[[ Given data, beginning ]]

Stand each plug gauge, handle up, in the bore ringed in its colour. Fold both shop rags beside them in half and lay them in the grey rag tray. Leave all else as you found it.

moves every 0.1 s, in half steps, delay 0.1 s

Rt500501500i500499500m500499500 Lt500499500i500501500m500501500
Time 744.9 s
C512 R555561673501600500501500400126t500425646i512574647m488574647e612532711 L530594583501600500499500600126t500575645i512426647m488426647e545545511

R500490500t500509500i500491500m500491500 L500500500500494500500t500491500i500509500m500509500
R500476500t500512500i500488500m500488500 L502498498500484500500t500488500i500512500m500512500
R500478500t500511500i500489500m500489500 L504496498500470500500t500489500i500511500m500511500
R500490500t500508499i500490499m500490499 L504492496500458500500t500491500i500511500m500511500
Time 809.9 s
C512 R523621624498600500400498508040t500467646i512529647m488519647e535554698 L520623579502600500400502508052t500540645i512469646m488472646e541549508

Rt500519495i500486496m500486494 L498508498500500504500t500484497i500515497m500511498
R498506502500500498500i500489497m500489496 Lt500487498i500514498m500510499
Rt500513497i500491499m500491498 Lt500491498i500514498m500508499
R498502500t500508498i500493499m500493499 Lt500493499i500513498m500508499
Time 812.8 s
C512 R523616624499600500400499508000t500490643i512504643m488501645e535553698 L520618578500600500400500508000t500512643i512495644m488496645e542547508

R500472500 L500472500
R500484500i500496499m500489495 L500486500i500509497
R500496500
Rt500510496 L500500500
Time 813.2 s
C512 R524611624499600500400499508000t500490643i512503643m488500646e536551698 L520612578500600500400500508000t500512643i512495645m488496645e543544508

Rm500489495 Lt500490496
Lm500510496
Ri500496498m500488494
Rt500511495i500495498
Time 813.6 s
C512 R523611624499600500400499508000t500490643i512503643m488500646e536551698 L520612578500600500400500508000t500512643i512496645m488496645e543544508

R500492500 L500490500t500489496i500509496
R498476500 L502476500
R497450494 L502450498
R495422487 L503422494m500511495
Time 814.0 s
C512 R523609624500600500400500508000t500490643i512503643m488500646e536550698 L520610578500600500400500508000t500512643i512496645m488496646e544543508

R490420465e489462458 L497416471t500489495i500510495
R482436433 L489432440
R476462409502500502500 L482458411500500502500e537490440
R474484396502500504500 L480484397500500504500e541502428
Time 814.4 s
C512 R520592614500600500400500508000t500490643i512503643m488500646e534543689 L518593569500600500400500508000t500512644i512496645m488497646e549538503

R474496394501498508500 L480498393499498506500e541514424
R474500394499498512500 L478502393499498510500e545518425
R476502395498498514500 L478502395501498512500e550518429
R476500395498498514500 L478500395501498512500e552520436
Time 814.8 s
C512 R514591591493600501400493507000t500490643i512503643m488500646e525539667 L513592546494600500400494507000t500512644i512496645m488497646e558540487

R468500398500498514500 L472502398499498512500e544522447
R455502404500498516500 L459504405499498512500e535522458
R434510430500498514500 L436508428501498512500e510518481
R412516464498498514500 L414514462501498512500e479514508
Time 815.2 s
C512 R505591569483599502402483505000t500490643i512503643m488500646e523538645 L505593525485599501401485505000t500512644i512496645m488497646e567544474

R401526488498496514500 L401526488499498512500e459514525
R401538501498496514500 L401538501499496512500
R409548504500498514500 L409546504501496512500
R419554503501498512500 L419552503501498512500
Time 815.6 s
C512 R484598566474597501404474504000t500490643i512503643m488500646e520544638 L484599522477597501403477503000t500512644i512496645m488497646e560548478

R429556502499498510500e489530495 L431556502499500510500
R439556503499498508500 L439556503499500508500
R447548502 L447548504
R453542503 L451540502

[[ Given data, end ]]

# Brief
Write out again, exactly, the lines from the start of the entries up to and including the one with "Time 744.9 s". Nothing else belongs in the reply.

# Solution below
Stand each plug gauge, handle up, in the bore ringed in its colour. Fold both shop rags beside them in half and lay them in the grey rag tray. Leave all else as you found it.

moves every 0.1 s, in half steps, delay 0.1 s

Rt500501500i500499500m500499500 Lt500499500i500501500m500501500
Time 744.9 s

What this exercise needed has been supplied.